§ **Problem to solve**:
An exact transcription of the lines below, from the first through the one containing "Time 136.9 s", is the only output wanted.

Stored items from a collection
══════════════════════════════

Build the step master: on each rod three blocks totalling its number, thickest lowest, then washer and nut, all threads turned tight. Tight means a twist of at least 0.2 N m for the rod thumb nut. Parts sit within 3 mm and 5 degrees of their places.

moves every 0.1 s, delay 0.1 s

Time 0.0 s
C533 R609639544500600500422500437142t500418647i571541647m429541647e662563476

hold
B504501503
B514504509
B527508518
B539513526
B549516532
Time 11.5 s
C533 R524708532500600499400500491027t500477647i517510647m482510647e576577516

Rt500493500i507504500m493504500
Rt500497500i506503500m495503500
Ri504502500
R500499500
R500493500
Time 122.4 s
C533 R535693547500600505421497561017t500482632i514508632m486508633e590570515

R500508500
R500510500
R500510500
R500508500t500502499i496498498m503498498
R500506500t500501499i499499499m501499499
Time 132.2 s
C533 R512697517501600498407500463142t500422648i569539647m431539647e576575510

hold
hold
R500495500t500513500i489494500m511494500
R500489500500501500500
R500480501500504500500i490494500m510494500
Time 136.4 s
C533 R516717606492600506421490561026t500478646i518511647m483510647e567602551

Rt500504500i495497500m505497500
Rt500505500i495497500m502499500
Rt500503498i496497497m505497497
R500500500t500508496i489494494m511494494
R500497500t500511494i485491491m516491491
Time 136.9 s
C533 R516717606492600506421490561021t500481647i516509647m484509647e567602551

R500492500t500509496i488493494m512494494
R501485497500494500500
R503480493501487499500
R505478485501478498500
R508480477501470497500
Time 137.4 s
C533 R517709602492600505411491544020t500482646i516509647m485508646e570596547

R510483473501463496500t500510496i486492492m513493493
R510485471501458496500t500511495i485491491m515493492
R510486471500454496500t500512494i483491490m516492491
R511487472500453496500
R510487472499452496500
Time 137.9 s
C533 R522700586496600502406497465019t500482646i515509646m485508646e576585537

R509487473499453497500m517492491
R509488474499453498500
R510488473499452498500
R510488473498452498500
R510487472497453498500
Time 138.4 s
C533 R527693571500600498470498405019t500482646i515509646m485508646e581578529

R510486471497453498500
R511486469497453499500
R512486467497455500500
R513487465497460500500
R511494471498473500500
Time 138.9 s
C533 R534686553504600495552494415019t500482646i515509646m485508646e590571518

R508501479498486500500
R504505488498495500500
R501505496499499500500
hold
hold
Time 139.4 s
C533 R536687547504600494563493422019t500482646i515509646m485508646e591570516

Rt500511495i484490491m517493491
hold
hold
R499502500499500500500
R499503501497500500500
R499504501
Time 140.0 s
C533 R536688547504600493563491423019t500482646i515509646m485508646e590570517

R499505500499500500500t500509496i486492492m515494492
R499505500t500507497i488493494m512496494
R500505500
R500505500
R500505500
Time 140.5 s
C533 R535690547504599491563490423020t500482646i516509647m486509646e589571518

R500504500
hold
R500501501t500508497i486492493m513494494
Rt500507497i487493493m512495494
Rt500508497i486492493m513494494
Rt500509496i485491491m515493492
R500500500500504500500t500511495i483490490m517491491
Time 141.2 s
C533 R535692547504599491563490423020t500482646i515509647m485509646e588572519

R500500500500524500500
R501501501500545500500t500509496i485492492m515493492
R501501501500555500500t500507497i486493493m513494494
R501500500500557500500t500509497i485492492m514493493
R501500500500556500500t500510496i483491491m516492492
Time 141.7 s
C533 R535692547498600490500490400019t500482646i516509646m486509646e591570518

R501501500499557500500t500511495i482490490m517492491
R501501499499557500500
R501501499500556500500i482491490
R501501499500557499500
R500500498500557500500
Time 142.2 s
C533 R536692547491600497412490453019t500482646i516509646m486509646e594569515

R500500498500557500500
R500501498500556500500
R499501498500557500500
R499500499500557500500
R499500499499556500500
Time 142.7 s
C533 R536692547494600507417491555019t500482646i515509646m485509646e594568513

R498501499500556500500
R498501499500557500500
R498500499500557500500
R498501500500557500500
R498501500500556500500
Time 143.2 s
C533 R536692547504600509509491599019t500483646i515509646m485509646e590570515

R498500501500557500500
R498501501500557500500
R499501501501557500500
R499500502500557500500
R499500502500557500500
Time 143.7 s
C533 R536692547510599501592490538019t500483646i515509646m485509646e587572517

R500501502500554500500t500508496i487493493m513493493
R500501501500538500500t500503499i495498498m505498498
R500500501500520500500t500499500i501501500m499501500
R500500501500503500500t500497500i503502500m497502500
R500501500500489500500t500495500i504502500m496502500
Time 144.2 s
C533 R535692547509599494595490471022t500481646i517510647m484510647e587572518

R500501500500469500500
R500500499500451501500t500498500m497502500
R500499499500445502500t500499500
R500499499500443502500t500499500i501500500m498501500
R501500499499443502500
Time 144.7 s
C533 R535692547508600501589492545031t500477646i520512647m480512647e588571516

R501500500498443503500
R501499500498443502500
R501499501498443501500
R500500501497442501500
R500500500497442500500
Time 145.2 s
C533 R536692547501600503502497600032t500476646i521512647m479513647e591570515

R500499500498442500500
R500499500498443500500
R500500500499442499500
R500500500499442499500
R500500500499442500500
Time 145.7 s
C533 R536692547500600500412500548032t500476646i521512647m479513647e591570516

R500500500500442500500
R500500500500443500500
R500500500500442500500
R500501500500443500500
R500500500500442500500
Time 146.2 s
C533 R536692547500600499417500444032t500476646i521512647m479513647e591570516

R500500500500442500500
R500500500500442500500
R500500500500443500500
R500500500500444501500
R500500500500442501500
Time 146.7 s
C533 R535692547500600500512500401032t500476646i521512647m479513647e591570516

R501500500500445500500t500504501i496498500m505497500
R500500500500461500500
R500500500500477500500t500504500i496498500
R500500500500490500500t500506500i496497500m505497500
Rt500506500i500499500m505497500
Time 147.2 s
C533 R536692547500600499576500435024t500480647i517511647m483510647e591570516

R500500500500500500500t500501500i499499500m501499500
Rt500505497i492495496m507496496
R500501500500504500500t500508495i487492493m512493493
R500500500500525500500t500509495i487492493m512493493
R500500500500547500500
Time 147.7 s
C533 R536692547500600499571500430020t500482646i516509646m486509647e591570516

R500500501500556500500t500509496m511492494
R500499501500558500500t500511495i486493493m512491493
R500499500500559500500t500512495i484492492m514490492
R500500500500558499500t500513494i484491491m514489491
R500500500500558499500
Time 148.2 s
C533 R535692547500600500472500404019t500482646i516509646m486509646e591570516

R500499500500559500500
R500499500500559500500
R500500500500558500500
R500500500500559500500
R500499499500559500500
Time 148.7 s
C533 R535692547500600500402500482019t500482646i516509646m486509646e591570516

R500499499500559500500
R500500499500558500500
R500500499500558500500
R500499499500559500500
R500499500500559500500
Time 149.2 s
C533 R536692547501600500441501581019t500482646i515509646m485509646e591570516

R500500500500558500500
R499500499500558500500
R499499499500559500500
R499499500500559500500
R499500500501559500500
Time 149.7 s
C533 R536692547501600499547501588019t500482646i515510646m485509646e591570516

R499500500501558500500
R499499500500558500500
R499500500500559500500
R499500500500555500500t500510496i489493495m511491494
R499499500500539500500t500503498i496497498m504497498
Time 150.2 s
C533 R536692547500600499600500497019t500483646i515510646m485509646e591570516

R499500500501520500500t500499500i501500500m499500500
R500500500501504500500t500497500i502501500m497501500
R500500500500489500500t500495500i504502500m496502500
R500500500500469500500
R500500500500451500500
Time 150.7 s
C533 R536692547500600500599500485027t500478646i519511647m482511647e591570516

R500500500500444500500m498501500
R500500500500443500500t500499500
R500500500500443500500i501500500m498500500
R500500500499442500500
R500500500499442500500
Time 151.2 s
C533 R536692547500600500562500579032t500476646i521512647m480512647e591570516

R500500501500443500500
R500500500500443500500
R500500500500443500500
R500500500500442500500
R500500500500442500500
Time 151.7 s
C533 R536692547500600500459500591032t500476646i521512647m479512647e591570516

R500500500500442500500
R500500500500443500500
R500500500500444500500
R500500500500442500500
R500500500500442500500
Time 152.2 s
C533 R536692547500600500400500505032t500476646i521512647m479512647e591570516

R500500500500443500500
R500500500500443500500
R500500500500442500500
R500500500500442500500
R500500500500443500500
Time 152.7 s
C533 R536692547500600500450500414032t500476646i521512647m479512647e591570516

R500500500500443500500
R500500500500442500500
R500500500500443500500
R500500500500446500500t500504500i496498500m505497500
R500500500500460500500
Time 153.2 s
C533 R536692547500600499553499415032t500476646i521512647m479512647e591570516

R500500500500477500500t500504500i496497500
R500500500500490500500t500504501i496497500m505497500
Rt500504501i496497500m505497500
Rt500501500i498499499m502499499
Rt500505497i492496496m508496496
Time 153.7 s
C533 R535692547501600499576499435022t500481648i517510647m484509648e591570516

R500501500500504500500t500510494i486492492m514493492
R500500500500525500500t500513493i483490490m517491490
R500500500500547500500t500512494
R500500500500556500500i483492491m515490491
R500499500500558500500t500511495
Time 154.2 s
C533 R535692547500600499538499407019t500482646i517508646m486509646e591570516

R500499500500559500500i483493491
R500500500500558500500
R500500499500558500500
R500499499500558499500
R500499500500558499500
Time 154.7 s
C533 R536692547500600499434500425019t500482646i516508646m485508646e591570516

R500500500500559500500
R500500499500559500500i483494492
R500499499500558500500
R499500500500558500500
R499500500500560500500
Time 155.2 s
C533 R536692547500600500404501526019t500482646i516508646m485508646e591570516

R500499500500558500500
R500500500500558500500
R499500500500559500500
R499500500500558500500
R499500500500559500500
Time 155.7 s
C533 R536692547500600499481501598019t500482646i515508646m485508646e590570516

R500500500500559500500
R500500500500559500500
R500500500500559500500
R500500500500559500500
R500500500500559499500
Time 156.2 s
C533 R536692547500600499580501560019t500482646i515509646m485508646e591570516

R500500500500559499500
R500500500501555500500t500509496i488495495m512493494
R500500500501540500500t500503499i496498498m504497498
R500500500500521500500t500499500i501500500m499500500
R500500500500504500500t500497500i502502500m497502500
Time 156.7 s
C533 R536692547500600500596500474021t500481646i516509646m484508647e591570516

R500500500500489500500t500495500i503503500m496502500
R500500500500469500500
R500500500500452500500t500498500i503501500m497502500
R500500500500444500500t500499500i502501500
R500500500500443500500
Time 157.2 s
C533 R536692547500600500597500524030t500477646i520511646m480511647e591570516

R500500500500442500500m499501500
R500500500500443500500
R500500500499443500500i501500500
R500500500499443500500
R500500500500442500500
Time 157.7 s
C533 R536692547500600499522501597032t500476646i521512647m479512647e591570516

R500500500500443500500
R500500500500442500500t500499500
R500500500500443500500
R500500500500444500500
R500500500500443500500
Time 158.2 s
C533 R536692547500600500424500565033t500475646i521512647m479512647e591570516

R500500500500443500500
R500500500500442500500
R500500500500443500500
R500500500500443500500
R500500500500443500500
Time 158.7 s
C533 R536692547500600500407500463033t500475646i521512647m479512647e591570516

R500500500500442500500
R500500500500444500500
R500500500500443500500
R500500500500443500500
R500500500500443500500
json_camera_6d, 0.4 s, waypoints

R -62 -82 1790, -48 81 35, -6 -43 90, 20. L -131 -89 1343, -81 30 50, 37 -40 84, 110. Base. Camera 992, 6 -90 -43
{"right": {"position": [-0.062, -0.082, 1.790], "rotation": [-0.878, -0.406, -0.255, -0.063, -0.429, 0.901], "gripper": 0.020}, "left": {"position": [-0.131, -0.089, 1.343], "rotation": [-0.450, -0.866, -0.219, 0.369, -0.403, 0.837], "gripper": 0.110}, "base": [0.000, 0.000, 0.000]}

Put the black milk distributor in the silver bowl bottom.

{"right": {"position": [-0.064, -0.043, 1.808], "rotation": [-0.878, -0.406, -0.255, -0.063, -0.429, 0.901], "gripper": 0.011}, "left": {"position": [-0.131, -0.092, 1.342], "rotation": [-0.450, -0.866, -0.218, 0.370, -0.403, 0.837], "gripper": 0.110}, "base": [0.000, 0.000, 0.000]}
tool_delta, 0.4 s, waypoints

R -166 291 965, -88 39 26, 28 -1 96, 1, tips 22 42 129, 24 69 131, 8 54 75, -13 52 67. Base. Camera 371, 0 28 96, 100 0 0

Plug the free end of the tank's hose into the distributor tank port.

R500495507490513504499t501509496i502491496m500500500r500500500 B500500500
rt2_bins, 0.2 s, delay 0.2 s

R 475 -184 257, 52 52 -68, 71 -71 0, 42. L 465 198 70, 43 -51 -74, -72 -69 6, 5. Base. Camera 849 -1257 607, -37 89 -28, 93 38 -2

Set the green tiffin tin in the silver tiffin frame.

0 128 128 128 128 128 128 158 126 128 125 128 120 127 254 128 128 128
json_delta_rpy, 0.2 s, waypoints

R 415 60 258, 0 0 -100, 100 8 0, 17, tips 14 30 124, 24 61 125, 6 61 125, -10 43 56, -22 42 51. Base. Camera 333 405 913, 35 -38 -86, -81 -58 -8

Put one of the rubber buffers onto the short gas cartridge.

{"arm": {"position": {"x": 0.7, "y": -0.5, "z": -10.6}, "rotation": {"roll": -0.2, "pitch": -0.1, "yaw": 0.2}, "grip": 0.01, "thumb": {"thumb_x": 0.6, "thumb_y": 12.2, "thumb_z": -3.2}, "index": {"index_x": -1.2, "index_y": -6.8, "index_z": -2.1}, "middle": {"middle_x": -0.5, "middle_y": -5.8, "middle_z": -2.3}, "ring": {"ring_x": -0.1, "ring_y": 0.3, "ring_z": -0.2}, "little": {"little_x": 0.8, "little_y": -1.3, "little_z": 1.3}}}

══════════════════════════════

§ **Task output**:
Build the step master: on each rod three blocks totalling its number, thickest lowest, then washer and nut, all threads turned tight. Tight means a twist of at least 0.2 N m for the rod thumb nut. Parts sit within 3 mm and 5 degrees of their places.

moves every 0.1 s, delay 0.1 s

Time 0.0 s
C533 R609639544500600500422500437142t500418647i571541647m429541647e662563476

hold
B504501503
B514504509
B527508518
B539513526
B549516532
Time 11.5 s
C533 R524708532500600499400500491027t500477647i517510647m482510647e576577516

Rt500493500i507504500m493504500
Rt500497500i506503500m495503500
Ri504502500
R500499500
R500493500
Time 122.4 s
C533 R535693547500600505421497561017t500482632i514508632m486508633e590570515

R500508500
R500510500
R500510500
R500508500t500502499i496498498m503498498
R500506500t500501499i499499499m501499499
Time 132.2 s
C533 R512697517501600498407500463142t500422648i569539647m431539647e576575510

hold
hold
R500495500t500513500i489494500m511494500
R500489500500501500500
R500480501500504500500i490494500m510494500
Time 136.4 s
C533 R516717606492600506421490561026t500478646i518511647m483510647e567602551

Rt500504500i495497500m505497500
Rt500505500i495497500m502499500
Rt500503498i496497497m505497497
R500500500t500508496i489494494m511494494
R500497500t500511494i485491491m516491491
Time 136.9 s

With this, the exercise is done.